2,915 reports of this reaction
5.9% of all GALCANEZUMAB GNLM reports
#2 most reported adverse reaction
UNDERDOSE is the #2 most commonly reported adverse reaction for GALCANEZUMAB GNLM, manufactured by Eli Lilly and Company. There are 2,915 FDA adverse event reports linking GALCANEZUMAB GNLM to UNDERDOSE. This represents approximately 5.9% of all 49,086 adverse event reports for this drug.
Patients taking GALCANEZUMAB GNLM who experience underdose should discuss this symptom with their healthcare provider to determine whether it may be related to their medication and what alternatives may be available.
UNDERDOSE is moderately reported among GALCANEZUMAB GNLM users, representing a notable but not dominant share of adverse events.
In addition to underdose, the following adverse reactions have been reported for GALCANEZUMAB GNLM:
The following drugs have also been linked to underdose in FDA adverse event reports:
UNDERDOSE has been reported as an adverse event in 2,915 FDA reports for GALCANEZUMAB GNLM. This does not prove causation, but indicates an association observed in post-market surveillance data.

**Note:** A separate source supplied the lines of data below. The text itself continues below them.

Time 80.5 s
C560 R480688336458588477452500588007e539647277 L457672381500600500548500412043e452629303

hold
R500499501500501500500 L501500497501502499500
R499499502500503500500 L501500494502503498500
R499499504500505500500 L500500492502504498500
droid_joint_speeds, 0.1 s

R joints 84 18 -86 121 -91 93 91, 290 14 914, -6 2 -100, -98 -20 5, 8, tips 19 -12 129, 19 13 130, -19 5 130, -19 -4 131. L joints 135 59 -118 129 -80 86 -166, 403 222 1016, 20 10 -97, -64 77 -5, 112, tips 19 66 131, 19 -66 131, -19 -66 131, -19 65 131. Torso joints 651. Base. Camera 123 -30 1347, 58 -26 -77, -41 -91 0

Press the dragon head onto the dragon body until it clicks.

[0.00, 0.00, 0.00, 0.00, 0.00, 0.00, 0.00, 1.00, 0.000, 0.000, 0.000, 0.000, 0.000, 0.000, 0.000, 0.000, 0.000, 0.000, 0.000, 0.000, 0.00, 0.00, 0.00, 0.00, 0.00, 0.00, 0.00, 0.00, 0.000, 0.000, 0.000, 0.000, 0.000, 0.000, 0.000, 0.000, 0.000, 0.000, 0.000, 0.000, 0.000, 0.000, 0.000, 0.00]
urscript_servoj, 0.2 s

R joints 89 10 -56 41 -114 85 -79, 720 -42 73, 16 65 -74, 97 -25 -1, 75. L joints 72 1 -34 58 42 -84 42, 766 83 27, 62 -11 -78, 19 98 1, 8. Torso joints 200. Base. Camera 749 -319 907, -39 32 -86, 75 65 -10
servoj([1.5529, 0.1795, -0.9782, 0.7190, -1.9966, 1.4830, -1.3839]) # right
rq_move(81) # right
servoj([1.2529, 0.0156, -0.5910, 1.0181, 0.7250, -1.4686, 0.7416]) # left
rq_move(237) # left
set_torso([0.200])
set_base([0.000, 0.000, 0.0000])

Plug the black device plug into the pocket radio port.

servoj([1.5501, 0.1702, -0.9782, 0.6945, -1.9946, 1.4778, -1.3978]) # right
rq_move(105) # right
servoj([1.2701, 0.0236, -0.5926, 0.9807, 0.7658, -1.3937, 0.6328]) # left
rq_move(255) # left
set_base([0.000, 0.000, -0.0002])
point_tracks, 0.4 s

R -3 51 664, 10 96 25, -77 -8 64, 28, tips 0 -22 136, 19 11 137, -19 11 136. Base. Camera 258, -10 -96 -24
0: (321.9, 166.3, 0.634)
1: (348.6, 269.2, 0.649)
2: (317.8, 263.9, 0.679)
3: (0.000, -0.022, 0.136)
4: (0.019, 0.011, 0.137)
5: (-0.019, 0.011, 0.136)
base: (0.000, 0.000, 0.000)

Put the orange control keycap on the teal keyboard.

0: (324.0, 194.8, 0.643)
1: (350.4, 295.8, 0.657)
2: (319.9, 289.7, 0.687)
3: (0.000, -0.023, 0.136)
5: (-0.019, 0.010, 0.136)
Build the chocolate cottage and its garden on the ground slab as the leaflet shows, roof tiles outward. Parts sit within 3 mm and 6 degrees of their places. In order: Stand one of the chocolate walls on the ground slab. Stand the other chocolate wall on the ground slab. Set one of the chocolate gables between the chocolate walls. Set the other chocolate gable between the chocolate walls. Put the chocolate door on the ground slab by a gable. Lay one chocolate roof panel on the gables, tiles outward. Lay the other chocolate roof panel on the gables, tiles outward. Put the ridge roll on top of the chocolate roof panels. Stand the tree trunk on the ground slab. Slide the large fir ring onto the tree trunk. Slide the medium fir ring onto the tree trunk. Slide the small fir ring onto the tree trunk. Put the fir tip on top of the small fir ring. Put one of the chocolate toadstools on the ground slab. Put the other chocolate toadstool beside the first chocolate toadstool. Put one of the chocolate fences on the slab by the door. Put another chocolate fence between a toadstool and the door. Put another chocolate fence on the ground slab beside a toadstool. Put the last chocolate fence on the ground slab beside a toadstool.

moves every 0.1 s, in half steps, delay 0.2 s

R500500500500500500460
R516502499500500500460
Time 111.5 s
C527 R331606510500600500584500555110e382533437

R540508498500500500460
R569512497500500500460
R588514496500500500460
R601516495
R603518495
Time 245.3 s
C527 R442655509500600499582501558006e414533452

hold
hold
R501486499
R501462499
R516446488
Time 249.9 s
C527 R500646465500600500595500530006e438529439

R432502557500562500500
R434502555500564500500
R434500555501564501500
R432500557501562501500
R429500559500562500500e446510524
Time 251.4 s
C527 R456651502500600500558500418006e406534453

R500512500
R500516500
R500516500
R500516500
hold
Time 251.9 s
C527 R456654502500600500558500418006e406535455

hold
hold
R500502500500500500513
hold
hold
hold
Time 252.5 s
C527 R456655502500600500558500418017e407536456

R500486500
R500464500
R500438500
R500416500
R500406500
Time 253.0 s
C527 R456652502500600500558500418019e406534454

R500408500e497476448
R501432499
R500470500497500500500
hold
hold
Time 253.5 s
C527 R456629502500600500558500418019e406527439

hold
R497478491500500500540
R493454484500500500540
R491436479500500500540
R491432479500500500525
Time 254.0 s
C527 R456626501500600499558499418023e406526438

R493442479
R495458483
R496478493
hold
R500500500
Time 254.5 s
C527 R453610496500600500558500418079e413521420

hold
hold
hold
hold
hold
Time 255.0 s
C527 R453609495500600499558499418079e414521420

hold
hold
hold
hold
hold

UNDERDOSE accounts for approximately 5.9% of all adverse event reports for GALCANEZUMAB GNLM, making it one of the most commonly reported side effect.
If you experience underdose while taking GALCANEZUMAB GNLM, contact your healthcare provider. They can evaluate whether the symptom is related to your medication and discuss potential adjustments to your treatment plan. Do not stop taking prescribed medication without consulting your doctor.